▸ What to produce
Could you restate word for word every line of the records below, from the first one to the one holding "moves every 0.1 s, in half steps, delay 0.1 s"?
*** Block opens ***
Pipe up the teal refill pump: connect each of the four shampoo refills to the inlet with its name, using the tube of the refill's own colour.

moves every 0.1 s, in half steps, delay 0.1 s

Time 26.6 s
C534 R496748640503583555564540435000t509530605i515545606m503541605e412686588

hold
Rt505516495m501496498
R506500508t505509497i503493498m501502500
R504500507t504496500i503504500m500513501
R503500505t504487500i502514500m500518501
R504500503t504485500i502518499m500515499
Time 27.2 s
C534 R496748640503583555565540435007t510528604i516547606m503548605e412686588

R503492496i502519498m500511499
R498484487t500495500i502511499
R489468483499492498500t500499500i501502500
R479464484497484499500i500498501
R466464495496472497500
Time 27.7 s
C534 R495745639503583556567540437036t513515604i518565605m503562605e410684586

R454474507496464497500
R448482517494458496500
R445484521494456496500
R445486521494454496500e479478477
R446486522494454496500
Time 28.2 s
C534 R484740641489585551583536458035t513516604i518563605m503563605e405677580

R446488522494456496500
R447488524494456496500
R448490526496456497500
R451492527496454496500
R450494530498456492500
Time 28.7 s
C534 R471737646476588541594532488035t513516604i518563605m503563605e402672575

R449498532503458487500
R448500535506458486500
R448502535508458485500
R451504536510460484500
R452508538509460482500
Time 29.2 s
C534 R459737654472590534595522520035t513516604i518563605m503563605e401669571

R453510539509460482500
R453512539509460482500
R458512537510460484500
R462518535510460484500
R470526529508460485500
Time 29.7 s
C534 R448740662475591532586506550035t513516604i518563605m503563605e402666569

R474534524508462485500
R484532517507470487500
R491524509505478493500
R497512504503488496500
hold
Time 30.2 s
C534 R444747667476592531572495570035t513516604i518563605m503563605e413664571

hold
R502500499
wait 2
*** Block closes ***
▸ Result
Pipe up the teal refill pump: connect each of the four shampoo refills to the inlet with its name, using the tube of the refill's own colour.

moves every 0.1 s, in half steps, delay 0.1 s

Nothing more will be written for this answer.